Larry Fink, CEO of BlackRock, believes the traditional 60/40 portfolio of stocks and bonds is no longer effective for today’s investors. This model has been a staple since the 1950s, but Fink argues it may not provide true diversification anymore.

In his latest letter to investors, he states, “Assets that will define the future — such as data centers, ports, power grids, and the fastest-growing private companies — are largely inaccessible to most investors.”
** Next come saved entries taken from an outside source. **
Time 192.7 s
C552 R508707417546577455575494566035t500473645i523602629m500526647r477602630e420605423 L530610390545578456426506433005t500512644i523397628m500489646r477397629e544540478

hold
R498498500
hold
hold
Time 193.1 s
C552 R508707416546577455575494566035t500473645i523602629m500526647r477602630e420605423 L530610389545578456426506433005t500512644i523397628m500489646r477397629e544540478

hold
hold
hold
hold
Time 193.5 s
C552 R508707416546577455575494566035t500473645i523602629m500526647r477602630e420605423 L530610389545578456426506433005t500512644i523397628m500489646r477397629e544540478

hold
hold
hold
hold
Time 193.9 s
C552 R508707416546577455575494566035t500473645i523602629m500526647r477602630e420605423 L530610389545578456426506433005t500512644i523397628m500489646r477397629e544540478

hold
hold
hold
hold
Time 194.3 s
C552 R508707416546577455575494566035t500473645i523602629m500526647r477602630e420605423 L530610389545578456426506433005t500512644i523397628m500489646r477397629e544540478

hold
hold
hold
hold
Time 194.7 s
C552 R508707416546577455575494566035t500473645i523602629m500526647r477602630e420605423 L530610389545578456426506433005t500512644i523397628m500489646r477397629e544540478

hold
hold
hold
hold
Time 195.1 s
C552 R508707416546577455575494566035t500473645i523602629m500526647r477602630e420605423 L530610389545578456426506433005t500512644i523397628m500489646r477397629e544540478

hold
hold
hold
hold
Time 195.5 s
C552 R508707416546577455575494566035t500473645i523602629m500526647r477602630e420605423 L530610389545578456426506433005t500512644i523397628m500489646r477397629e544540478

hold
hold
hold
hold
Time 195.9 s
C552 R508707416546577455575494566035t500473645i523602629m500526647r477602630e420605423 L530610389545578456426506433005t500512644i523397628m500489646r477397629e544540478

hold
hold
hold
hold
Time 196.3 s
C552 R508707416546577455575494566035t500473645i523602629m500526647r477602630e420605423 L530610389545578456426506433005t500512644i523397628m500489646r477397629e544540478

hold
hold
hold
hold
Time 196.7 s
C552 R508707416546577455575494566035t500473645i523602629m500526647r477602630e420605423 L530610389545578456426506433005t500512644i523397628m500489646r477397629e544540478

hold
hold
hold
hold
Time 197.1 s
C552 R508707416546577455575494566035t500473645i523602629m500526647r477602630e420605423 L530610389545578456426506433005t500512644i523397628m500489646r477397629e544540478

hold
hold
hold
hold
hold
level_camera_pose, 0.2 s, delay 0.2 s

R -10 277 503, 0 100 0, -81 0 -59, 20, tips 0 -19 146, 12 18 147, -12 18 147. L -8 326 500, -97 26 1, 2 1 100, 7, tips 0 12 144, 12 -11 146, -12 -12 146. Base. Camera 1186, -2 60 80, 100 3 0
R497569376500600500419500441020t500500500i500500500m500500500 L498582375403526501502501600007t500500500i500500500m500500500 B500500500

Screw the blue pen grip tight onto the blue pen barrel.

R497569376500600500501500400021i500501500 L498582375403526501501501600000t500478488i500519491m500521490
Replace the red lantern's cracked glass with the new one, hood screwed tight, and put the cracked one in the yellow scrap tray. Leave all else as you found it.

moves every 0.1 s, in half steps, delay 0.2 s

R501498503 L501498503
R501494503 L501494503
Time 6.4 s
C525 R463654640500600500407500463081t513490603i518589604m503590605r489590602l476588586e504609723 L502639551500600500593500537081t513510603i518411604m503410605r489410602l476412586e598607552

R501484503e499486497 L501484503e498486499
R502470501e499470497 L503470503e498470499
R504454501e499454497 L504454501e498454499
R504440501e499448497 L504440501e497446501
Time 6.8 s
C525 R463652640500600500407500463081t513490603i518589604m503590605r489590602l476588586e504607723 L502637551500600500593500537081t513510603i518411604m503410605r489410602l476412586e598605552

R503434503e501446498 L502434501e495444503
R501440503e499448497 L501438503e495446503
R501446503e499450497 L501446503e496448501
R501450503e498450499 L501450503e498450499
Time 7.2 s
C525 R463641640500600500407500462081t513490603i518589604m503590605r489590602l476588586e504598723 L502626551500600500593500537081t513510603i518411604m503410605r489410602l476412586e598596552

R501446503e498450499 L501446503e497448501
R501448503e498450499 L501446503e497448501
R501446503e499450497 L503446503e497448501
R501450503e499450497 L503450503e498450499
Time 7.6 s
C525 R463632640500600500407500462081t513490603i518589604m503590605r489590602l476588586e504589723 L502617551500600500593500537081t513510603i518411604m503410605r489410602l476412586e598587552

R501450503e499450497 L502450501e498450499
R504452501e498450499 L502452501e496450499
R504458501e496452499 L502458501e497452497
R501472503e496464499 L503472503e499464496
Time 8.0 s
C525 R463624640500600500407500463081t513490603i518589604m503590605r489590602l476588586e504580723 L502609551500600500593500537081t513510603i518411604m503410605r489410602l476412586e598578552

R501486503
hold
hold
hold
As the head of the world’s largest asset manager, with $10 trillion in assets, Fink points out that these opportunities are often locked away in private markets, accessible only to the wealthiest and largest players.

He explains that the exclusivity of these assets stems from concerns over risk, illiquidity, and complexity. “That’s why only certain investors can enter,” he notes. “But nothing in finance is set in stone.”

Fink proposes a new investment framework, suggesting a future portfolio should consist of 50% stocks, 30% bonds, and 20% private assets, including real estate and infrastructure.

This shift in strategy aligns with BlackRock’s recent acquisitions of Global Infrastructure Partners, Preqin, and HPS Investment Partners, which aim to make private equity investments available to retail investors, potentially through 401(k) plans.

He compares this investment evolution to the rise of index funds over actively managed funds at the start of the century. Michael Rosen, Chief Investment Officer at Angeles Investments, supports Fink’s view, noting that a 50/30/20 allocation closely mirrors how institutional investors manage large pension funds and endowments.

After both stocks and bonds faced declines in 2022, some financial advisors speculated that the traditional 60/40 portfolio might be obsolete. However, projections for 2024 indicate that a typical 60/40 portfolio could yield a return of 14%.

Amy Arnott, a portfolio strategist at Morningstar, emphasizes the simplicity of this approach: “If you want to keep things very simple, the 60/40 portfolio or a target-date fund is a great starting point.”

For investors willing to explore more complex assets, options like commodities, private equity, and private debt can be considered. Despite the allure of these alternatives, Arnott notes that the total value of private assets globally stands at $14.3 trillion, compared to $247 trillion in public markets. She suggests that a more conservative allocation to private assets would be around 6%, rather than 20%.

Arnott also warns that due to issues like liquidity, transparency, and performance data, along with higher fees, investors should be ready to hold private assets for at least a decade.

Currently, very few 401(k) plans have incorporated private equity into their investment offerings, but Arnott believes this trend could shift. “We will probably see more plan sponsors adding private equity options to their lineups going forward,” she stated.